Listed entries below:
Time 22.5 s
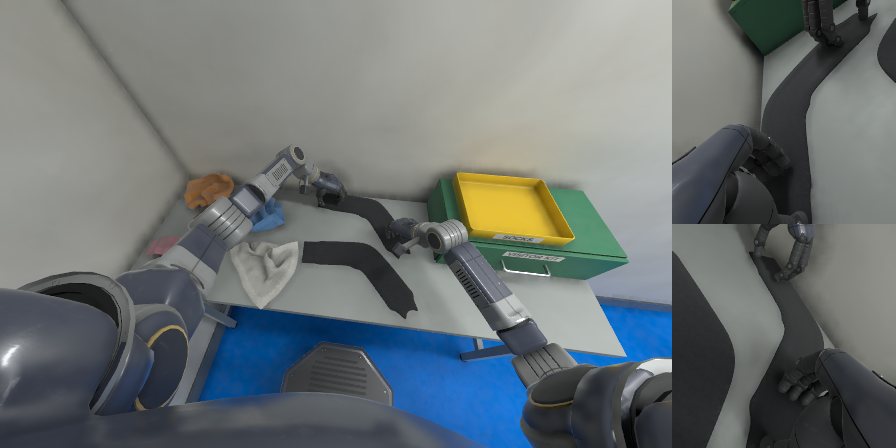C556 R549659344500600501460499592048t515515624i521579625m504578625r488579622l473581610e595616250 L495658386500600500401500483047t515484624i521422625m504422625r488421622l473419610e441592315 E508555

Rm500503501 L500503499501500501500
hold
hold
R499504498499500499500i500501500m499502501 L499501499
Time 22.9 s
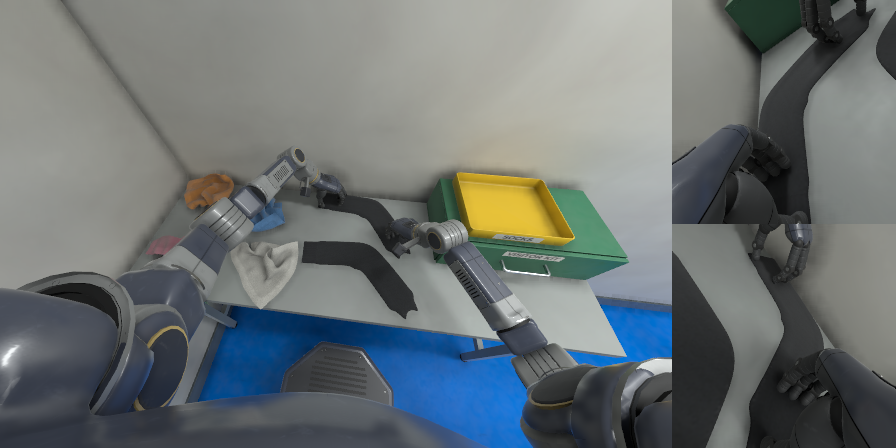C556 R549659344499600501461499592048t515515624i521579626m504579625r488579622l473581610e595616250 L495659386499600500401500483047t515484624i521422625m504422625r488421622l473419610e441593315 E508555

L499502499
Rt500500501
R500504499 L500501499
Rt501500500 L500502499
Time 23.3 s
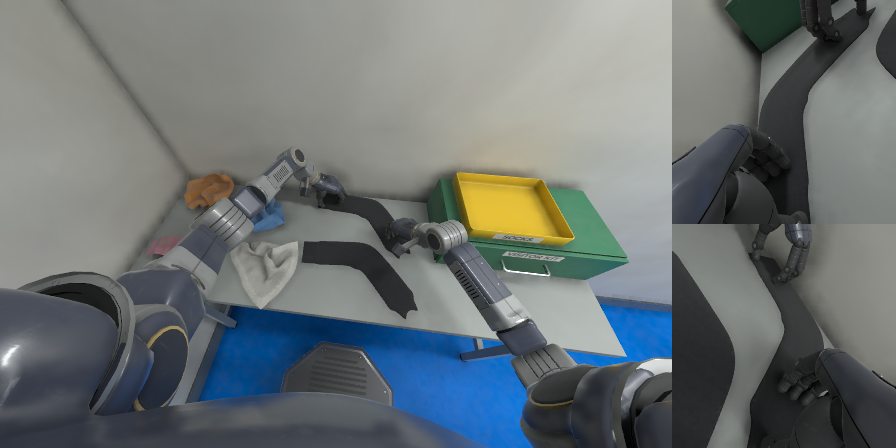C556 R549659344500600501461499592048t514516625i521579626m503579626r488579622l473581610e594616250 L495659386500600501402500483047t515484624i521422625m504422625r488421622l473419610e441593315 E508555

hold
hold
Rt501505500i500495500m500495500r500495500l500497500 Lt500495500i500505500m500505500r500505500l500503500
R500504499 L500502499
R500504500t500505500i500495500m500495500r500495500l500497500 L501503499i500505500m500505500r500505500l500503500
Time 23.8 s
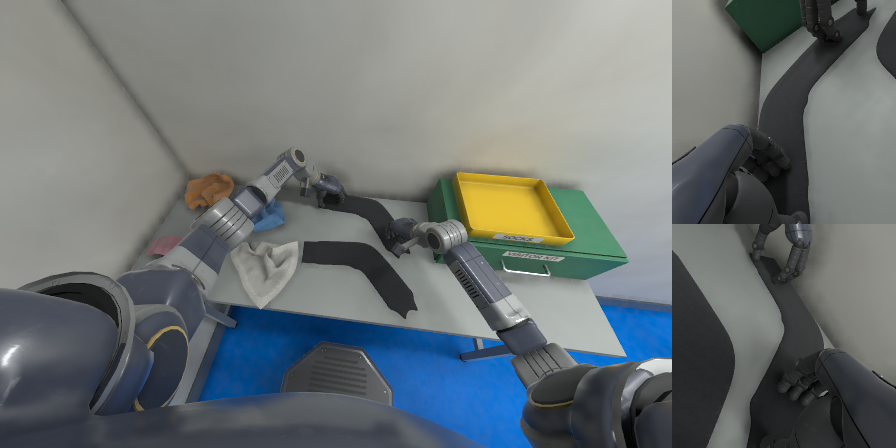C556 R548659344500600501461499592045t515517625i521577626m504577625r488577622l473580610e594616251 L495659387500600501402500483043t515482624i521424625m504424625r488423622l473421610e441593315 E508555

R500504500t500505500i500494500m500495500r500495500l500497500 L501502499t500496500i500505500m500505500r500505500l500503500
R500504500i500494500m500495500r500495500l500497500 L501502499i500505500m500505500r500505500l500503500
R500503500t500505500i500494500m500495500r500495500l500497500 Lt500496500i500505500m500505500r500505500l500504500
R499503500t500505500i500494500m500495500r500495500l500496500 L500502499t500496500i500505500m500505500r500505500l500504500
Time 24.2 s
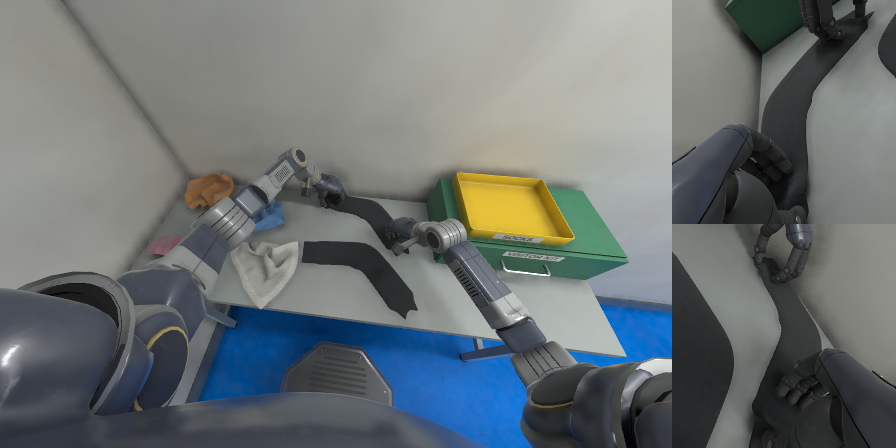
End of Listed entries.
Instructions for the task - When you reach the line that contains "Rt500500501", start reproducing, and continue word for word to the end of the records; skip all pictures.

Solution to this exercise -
Rt500500501
R500504499 L500501499
Rt501500500 L500502499
Time 23.3 s
C556 R549659344500600501461499592048t514516625i521579626m503579626r488579622l473581610e594616250 L495659386500600501402500483047t515484624i521422625m504422625r488421622l473419610e441593315 E508555

hold
hold
Rt501505500i500495500m500495500r500495500l500497500 Lt500495500i500505500m500505500r500505500l500503500
R500504499 L500502499
R500504500t500505500i500495500m500495500r500495500l500497500 L501503499i500505500m500505500r500505500l500503500
Time 23.8 s
C556 R548659344500600501461499592045t515517625i521577626m504577625r488577622l473580610e594616251 L495659387500600501402500483043t515482624i521424625m504424625r488423622l473421610e441593315 E508555

R500504500t500505500i500494500m500495500r500495500l500497500 L501502499t500496500i500505500m500505500r500505500l500503500
R500504500i500494500m500495500r500495500l500497500 L501502499i500505500m500505500r500505500l500503500
R500503500t500505500i500494500m500495500r500495500l500497500 Lt500496500i500505500m500505500r500505500l500504500
R499503500t500505500i500494500m500495500r500495500l500496500 L500502499t500496500i500505500m500505500r500505500l500504500
Time 24.2 s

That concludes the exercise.